BAC sequencing revealed two genes, FLOT and DAXX, that are MHC-linked in non-avian vertebrates [10, 11], but have not been described in chicken. The relatively close linkage to MHC Class I and II genes of FLOT, TUBB and DAXX in the zebra finch is actually more similar to the organisation in some teleost MHCs [for example, ] than it is to either Xenopus or the human MHC, where DAXX is physically distant from the FLOT and TUBB genes. Chicken chromosome 16, like the zebra finch, is not well assembled at this point so it is possible that these genes will be found as the chicken assembly continues to improve.

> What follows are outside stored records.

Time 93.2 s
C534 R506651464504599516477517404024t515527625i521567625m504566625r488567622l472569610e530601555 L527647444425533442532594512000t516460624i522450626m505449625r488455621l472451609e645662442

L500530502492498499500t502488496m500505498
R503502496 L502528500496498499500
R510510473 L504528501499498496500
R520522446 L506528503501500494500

Phylogenetic analyses highlight the clustering of Class IIB loci by species rather than by orthology relationships, suggesting a history of concerted evolution, at least on portions of the genes [38, 60, 61]. We did, however, identify a unique Class IIB lineage that falls at the base of all other passerine Class II sequences. This appears to be a novel locus that has not previously been sequenced in birds and it is unknown whether it is expressed and/or polymorphic. Further analysis will be needed to clarify the role of this locus but its discovery underscores the utility of genomic approaches (rather than PCR amplification using degenerate primers) for characterizing MHC genes in birds. Tests of selection using zebra finch and other passerine MHC sequences support a strong role of selection in shaping patterns of polymorphism in the peptide binding region of Class I and Class II genes in passerines. The specific sites under positive selection are similar to those previously identified for other bird groups [53, 54] and they closely match the peptide binding regions in humans [51, 52]. High variability among individuals in RFLP banding patterns support the prediction that MHC Class IIB genes are influenced by balancing selection.

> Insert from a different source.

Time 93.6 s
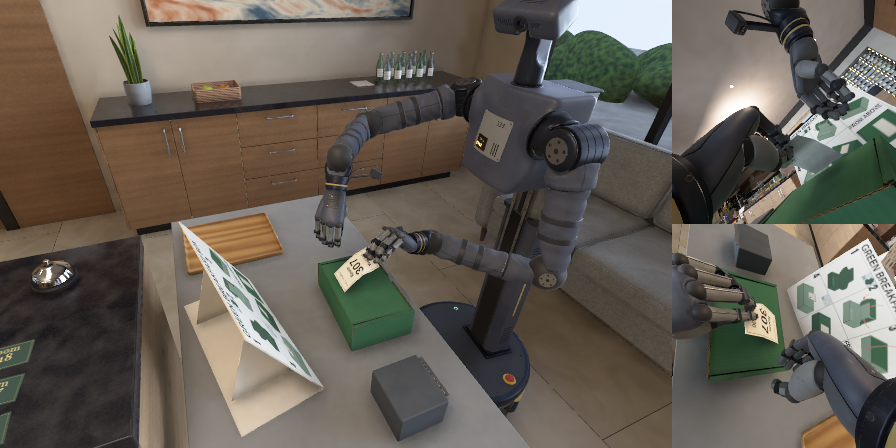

Among birds, there is tremendous variation among lineages in the number of MHC genes. In quail , red-winged blackbird [42, 48] and the zebra finch, there are multiple Class II genes. Most non-passerine species, in contrast, appear to have only between one and three loci [60, 62, 63]. Given the derived phylogenetic position of passerines , these patterns imply that in terms of Class II genes, a minimal MHC may be ancestral for birds [60, 62]. Because of the extensive variation among avian lineages in the number of Class I genes [for example, [34, 44, 65]], it remains unclear what the ancestral condition for Class I genes might be.